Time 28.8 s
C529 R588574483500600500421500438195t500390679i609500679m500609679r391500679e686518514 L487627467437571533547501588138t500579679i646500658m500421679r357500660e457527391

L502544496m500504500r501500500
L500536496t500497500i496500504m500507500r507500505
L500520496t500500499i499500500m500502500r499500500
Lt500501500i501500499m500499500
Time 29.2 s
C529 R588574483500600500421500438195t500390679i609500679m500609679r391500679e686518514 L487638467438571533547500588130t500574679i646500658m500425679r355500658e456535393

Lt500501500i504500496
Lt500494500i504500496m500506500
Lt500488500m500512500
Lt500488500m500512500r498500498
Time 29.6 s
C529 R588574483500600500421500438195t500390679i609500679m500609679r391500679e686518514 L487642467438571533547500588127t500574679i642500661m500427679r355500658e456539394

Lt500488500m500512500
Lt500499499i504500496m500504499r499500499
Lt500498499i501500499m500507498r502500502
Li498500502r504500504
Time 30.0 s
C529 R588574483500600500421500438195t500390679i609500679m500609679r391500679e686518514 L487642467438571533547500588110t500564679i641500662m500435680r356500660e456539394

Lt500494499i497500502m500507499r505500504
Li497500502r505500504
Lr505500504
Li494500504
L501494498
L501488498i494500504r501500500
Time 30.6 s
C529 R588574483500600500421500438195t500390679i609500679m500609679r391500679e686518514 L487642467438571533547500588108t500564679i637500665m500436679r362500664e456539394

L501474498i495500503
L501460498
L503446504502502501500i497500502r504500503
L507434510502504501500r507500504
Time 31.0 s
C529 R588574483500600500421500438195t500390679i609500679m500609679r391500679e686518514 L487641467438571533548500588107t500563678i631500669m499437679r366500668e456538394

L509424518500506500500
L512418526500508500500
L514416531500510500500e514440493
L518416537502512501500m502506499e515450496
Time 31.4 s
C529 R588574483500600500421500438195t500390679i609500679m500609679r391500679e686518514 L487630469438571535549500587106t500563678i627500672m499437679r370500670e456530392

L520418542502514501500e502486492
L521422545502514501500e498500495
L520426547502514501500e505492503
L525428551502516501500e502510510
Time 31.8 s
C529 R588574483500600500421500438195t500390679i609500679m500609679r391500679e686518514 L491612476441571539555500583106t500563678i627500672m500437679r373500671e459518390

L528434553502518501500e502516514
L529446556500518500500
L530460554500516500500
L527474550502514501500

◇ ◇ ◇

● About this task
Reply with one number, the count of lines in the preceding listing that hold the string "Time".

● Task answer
8